# Observability

How the system witnesses its own operation: latencies, decisions, spend, failures. Not content (that's streams), not structural change (that's mutations) — see [primitives](../thinking/primitives.md) for where signals sit in the formal layer.

Four layers, picked by the question you're asking:

| Layer | Answers | Storage | Retention |
|---|---|---|---|
| Run state | what ran, what's running, what happened last | Postgres + thread streams, via HTTP API | durable |
| Usage | who spent what, on whose key, at what cost | `usage_events` + PostHog | durable / plan limits |
| Lifecycle | aggregate trends — signups, reply rates, activity | signals on threads + PostHog mirror | durable / plan limits |
| Cloudflare logs | live debugging | CF dashboard, `wrangler tail` | ~72h (free tier) |

Run state is remote-only: the CLI has no local database; Postgres and the thread's durable stream are the sole sources of truth.
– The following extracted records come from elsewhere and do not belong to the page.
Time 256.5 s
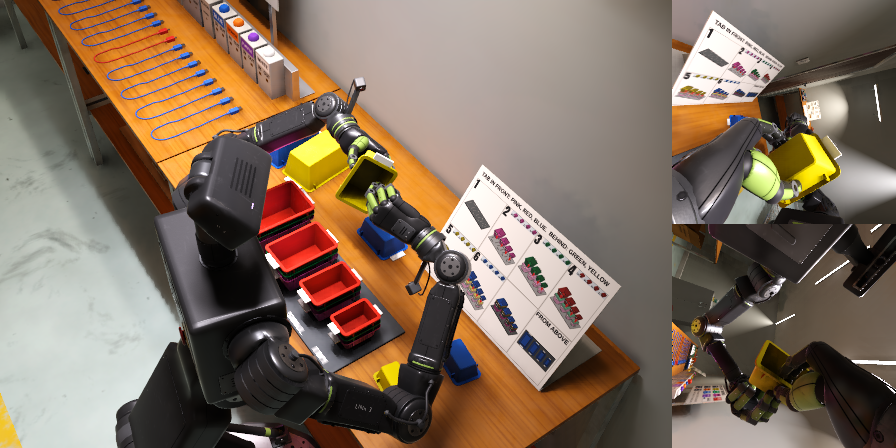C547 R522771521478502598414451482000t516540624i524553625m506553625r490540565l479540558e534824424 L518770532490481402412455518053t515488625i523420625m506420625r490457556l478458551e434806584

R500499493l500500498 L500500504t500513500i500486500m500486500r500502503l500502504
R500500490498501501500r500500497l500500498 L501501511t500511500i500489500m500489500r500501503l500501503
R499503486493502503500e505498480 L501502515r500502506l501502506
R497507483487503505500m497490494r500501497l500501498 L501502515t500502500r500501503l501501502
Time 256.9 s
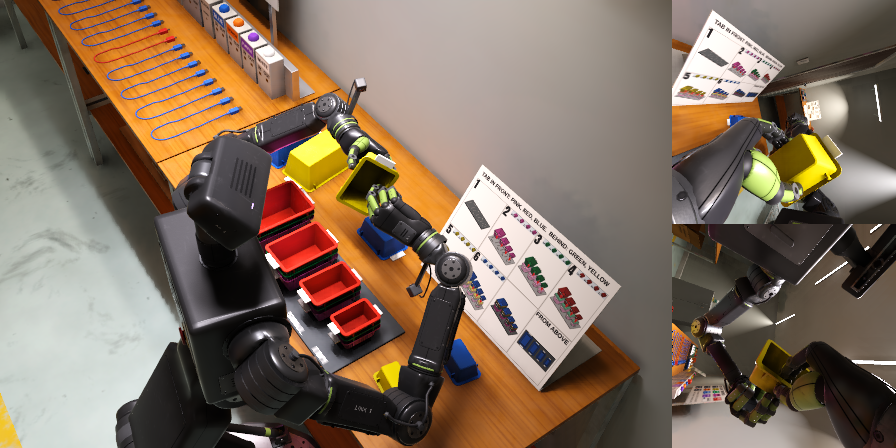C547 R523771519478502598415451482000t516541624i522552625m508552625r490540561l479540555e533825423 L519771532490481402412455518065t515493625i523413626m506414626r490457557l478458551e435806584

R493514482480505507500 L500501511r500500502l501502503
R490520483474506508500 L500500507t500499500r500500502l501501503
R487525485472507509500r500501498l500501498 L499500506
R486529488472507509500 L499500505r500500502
Usage: every seam that spends money calls `recordUsage()` after the spend; one event lands in the `usage_events` ledger and in PostHog, joined by `trace_id`. Dispatch mints one `traceId` per turn and stamps it on the turn's `signal.dispatch.*` payloads and every `recordUsage` event the turn produces — so "activation started → spend → result" joins across the thread stream, the ledger, and PostHog. Call shape and columns: [analytics → usage](./analytics.md#usage--money); whose money it is: [llm-keys](./llm-keys.md).
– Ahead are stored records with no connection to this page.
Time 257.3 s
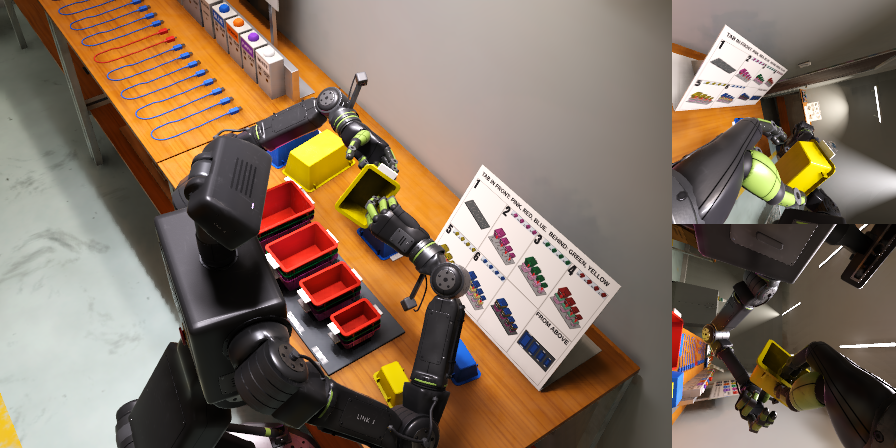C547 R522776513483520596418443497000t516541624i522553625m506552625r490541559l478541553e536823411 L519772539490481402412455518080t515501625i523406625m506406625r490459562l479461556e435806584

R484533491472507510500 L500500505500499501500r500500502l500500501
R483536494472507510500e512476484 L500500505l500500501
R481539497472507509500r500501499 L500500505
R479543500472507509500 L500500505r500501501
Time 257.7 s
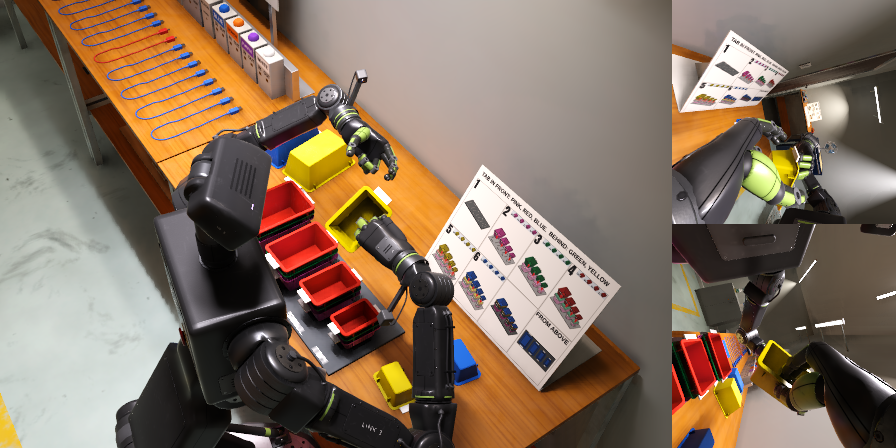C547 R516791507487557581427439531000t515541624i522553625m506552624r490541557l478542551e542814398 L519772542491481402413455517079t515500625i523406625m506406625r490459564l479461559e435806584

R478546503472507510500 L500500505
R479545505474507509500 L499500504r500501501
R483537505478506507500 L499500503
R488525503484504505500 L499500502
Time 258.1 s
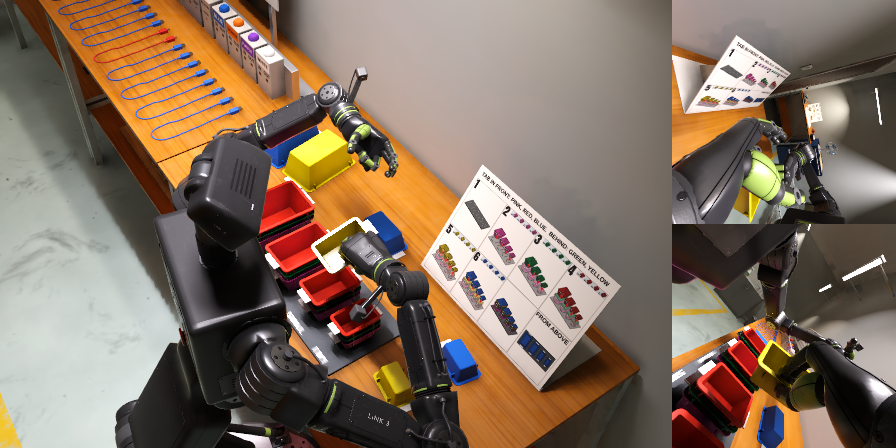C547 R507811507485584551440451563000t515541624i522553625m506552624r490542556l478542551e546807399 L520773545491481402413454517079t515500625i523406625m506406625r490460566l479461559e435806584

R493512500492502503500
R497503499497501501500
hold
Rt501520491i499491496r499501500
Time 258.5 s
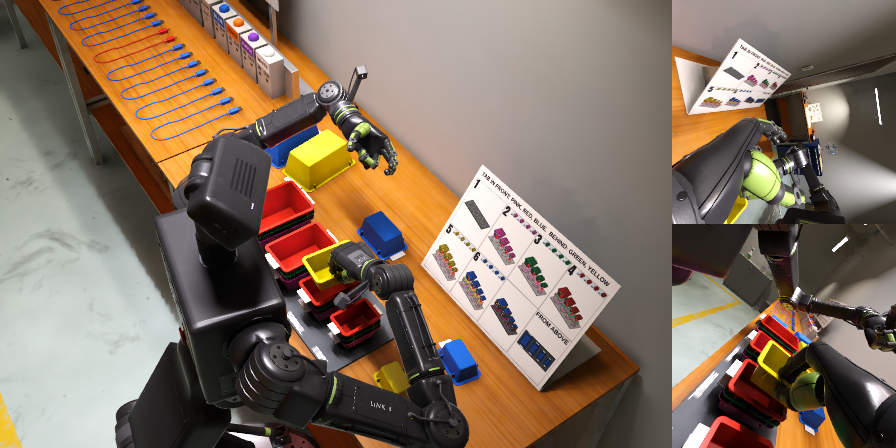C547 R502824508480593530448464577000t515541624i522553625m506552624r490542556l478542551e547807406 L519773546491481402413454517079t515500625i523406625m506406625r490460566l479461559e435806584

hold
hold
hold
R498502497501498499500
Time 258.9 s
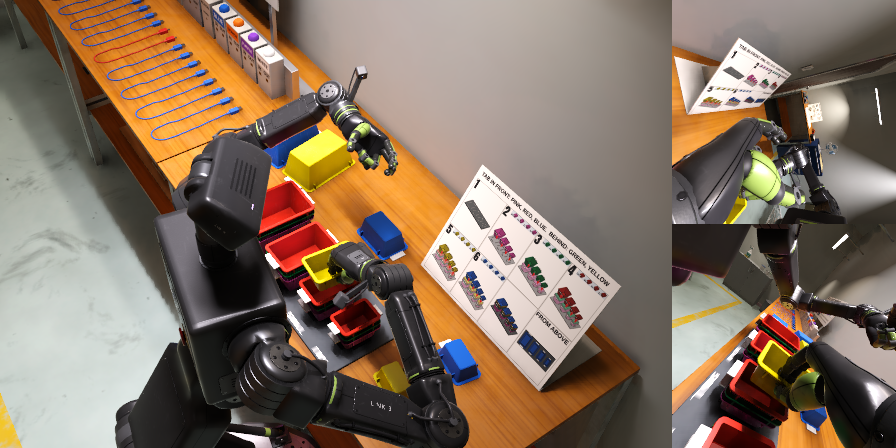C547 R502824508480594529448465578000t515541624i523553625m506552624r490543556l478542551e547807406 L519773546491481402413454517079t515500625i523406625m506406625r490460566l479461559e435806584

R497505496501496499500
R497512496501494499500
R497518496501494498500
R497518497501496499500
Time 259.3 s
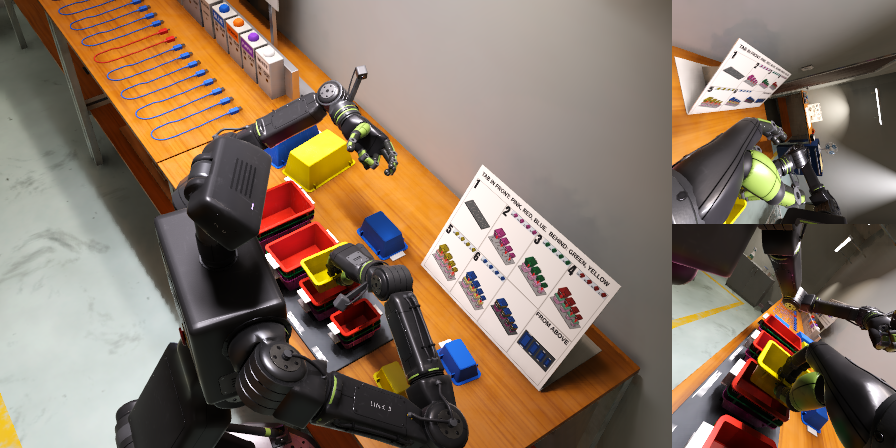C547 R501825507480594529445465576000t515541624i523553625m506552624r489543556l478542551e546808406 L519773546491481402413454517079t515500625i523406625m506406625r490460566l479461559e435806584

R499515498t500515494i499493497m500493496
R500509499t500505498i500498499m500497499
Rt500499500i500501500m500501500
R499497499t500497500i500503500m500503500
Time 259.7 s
Lifecycle: typed `signal.<entity>.<verb>` entries on threads, mirrored to PostHog by `track()` when the agent opted in. Call shape and vocabulary: [analytics](./analytics.md).

Cloudflare logs: console output streams to the CF dashboard and `wrangler tail` (`observability.logs.enabled` in wrangler config). Console statements use bracket prefixes: `[dispatch.gate]`, `[dispatch.turn]`, `[usage]`.

Dispatch activations are visible twice: durably as `signal.dispatch.*` on the thread, and in PostHog as `dispatch.started/completed/skipped/failed` (mirrored by `publishDispatchSignal`, always-on). Both carry the turn's `trace_id`.

PostHog receives operational data only — latencies, model usage, failure rates, token/cost counts, and app ids (UUIDs, sent raw — they're meaningless without DB access and keep cross-referencing easy). Server capture disables GeoIP enrichment and drops content/name/path fields. Never send content or identity (emails, names) or session data.

See [analytics](./analytics.md), [debugging](./debugging.md), [system/dispatch](./dispatch.md).